Importante destacar que a conformidade com a LGPD não é uma ação pontual, mas um processo contínuo. A legislação e as melhores práticas em proteção de dados estão sempre evoluindo. Portanto, a empresa deve permanecer vigilante, atualizando suas políticas e práticas conforme necessário e mantendo-se informada sobre quaisquer alterações na legislação ou nas orientações das autoridades de proteção de dados.

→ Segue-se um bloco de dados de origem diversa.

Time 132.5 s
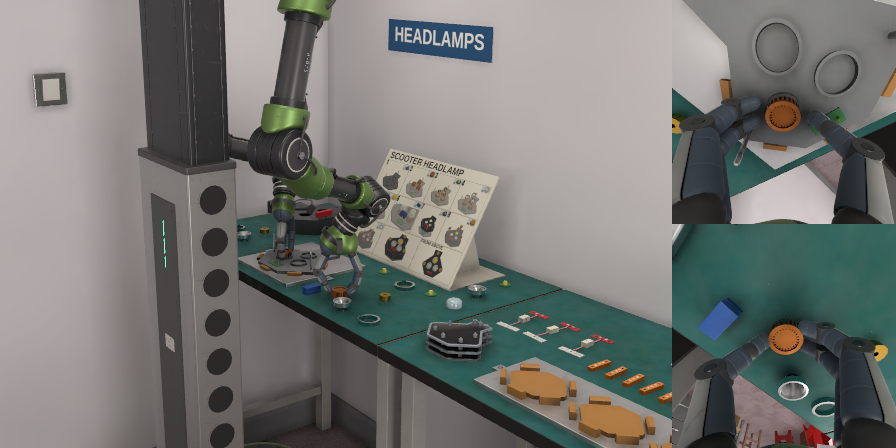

Além dos aspectos legais, empresas que não cumprem as leis de proteção de dados arriscam danos substanciais à sua reputação. A perda de confiança dos clientes pode ter um impacto duradouro nos negócios e pode ser muito mais difícil de recuperar do que qualquer multa financeira. Portanto, além de ser uma exigência legal, a conformidade com a LGPD é também uma questão de responsabilidade empresarial e de construção da confiança pública.

 

Efeitos Retroativos e Implicações Futuras

O caso também demonstrou que a ANPD pode aplicar sanções retroativas, ressaltando a urgência em se adaptar às normas da LGPD. A imposição de multas não está restrita a grandes empresas; mesmo pequenas empresas que manejam grandes volumes de dados pessoais estão sujeitas a penalidades.

 

Pouquíssimas empresas estão implementadas

Intrigantemente, mesmo com a crescente conscientização sobre a importância da conformidade com a LGPD, um levantamento realizado pela DP&C, consultoria especializada no tema, revela um quadro preocupante: 82% das empresas no Brasil ainda não estão completamente adequadas à LGPD. Desse total, 41% afirmam estar parcialmente adequadas e 35% estão em fase inicial de adequação. Esta falta generalizada de conformidade não apenas coloca essas empresas em risco de multas pesadas e processos legais, mas também representa uma séria ameaça à privacidade e à segurança dos dados dos titulares. Além de comprometer a confiança do público, essa realidade cria um ambiente empresarial volátil, onde a falta de governança de dados pode levar a consequências negativas não apenas para as empresas, mas para a sociedade como um todo.

 

Conclusão

A primeira multa da ANPD serve como um aviso contundente de que a conformidade com a LGPD não é opcional. As empresas precisam agir rapidamente para evitar sanções, que podem ser substanciais e ter um impacto duradouro na reputação e operações comerciais. Este é o momento de investir em conformidade, entendimento e implementação eficaz da LGPD em todas as operações da empresa.